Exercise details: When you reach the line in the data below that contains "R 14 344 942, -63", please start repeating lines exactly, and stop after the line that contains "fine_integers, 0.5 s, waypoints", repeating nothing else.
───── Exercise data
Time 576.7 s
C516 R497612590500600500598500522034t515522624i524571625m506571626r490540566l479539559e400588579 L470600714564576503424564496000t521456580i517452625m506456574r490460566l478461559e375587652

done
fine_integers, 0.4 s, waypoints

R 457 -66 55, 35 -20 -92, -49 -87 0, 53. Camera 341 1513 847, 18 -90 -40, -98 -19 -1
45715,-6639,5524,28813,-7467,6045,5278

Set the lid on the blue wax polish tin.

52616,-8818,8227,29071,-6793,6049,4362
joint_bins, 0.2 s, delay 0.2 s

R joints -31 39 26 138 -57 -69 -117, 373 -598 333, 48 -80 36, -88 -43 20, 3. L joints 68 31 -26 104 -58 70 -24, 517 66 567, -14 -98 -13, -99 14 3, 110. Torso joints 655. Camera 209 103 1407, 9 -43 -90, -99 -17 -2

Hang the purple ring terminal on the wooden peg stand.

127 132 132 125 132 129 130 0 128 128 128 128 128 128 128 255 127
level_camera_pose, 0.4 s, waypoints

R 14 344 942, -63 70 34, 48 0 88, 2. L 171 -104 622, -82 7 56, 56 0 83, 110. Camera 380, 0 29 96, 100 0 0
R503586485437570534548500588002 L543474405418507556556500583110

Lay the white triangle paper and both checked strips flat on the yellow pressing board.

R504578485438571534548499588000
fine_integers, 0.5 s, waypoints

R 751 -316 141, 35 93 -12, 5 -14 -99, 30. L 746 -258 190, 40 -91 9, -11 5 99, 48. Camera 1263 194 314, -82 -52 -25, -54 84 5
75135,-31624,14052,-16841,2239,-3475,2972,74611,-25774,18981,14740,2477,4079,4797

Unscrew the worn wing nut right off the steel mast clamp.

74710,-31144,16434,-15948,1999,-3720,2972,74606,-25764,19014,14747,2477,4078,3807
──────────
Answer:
R 14 344 942, -63 70 34, 48 0 88, 2. L 171 -104 622, -82 7 56, 56 0 83, 110. Camera 380, 0 29 96, 100 0 0
R503586485437570534548500588002 L543474405418507556556500583110

Lay the white triangle paper and both checked strips flat on the yellow pressing board.

R504578485438571534548499588000
fine_integers, 0.5 s, waypoints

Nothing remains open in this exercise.